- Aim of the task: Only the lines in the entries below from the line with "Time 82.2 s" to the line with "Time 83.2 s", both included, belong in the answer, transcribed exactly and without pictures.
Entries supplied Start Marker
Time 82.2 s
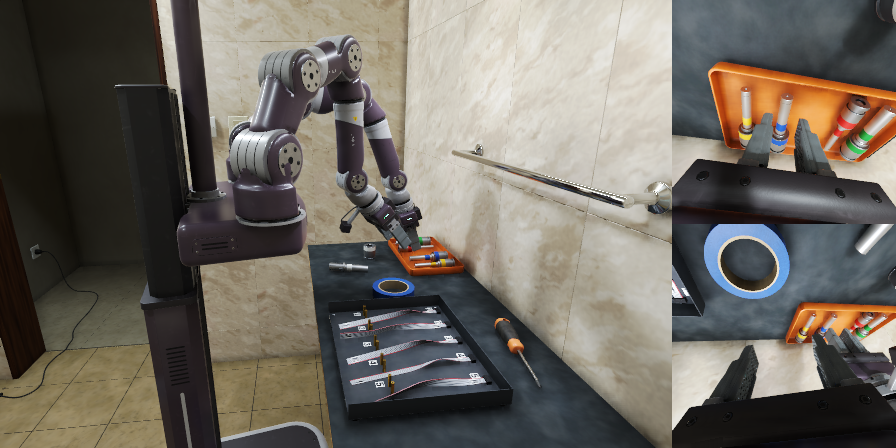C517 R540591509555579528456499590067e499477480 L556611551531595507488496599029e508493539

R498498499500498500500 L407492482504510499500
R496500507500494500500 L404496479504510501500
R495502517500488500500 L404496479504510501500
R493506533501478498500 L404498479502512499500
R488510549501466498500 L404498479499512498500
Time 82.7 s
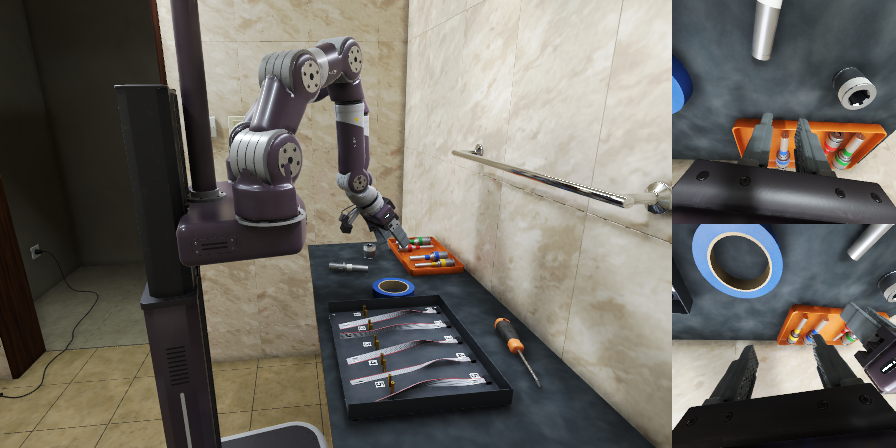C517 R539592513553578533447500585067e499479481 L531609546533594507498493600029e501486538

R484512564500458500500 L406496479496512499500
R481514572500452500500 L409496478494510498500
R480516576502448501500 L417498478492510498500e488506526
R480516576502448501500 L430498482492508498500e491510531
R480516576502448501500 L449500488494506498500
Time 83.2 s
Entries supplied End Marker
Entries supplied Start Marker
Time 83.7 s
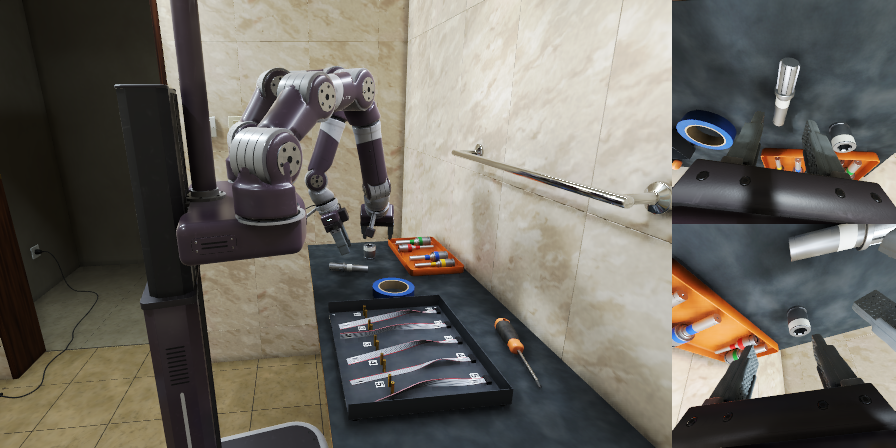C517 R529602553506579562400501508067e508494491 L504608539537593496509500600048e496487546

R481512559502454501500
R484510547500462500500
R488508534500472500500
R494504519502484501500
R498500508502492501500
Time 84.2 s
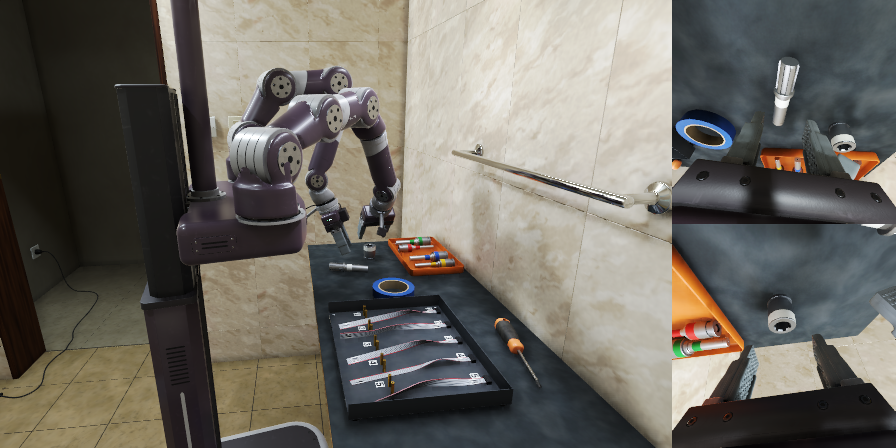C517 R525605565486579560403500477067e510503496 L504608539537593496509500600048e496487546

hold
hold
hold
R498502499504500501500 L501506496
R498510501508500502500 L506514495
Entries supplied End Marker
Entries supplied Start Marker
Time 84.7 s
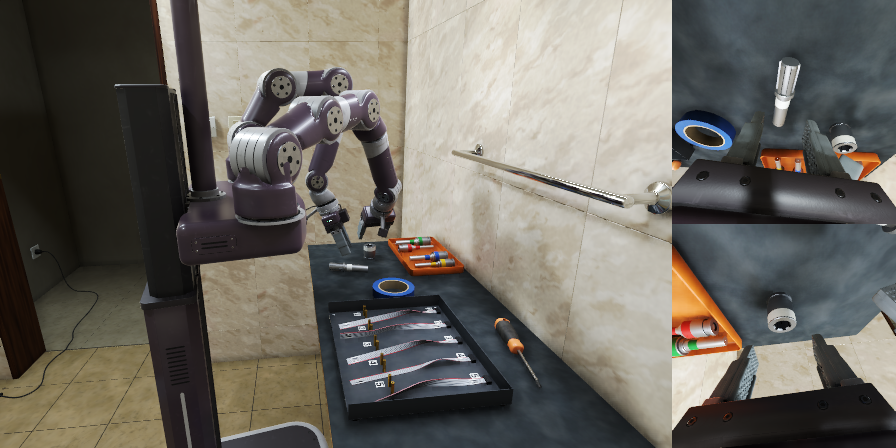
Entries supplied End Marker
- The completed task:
Time 82.2 s
C517 R540591509555579528456499590067e499477480 L556611551531595507488496599029e508493539

R498498499500498500500 L407492482504510499500
R496500507500494500500 L404496479504510501500
R495502517500488500500 L404496479504510501500
R493506533501478498500 L404498479502512499500
R488510549501466498500 L404498479499512498500
Time 82.7 s
C517 R539592513553578533447500585067e499479481 L531609546533594507498493600029e501486538

R484512564500458500500 L406496479496512499500
R481514572500452500500 L409496478494510498500
R480516576502448501500 L417498478492510498500e488506526
R480516576502448501500 L430498482492508498500e491510531
R480516576502448501500 L449500488494506498500
Time 83.2 s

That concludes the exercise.